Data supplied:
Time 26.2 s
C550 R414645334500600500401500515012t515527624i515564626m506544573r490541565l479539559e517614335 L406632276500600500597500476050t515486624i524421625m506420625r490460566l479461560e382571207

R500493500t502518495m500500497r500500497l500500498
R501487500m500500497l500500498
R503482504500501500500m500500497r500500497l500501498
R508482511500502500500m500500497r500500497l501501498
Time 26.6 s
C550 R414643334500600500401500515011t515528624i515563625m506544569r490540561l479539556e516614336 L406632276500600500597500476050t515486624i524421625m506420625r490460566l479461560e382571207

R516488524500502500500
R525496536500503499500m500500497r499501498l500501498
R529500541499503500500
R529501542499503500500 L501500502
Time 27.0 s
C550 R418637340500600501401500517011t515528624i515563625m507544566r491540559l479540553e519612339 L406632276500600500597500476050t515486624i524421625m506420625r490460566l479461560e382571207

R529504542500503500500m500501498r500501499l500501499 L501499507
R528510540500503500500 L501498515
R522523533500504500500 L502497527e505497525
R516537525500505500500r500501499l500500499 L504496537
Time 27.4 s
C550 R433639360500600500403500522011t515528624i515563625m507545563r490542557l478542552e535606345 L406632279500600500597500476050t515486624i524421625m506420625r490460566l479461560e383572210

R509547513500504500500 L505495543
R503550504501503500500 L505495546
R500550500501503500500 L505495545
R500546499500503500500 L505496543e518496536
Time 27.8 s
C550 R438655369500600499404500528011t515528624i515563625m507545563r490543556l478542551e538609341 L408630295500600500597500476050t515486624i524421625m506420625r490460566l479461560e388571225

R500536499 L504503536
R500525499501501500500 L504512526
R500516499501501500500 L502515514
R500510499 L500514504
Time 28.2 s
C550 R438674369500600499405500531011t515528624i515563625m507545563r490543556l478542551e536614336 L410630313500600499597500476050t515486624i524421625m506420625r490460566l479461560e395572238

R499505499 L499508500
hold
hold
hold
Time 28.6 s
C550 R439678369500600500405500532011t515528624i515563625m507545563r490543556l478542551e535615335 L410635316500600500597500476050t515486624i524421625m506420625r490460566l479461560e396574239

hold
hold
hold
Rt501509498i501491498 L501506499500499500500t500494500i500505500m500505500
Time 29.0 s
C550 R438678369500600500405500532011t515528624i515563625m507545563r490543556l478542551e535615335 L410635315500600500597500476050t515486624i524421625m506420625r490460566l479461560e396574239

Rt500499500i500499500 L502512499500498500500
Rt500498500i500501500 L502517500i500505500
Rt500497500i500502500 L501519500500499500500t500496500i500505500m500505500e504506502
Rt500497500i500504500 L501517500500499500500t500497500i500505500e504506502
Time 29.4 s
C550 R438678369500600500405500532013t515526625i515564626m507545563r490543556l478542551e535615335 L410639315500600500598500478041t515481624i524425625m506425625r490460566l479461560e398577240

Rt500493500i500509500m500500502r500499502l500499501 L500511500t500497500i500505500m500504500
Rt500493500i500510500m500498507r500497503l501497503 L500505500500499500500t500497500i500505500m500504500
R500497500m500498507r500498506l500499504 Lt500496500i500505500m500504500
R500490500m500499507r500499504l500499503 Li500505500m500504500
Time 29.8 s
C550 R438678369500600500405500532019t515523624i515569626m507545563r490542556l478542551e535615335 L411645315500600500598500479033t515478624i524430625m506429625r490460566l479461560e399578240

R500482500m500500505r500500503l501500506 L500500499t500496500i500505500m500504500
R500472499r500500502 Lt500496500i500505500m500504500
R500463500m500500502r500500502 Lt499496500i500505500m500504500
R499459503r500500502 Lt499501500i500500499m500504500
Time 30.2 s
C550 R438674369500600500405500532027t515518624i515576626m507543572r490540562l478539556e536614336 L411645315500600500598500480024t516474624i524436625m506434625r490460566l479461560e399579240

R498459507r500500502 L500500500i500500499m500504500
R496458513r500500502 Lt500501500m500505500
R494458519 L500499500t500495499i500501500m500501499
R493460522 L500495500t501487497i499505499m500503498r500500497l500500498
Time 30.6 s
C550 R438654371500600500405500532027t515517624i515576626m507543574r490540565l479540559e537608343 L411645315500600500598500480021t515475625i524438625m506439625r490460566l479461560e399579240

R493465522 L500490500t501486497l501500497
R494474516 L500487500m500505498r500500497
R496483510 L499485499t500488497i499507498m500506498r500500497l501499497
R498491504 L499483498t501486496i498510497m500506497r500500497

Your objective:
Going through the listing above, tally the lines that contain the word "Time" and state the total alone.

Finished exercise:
12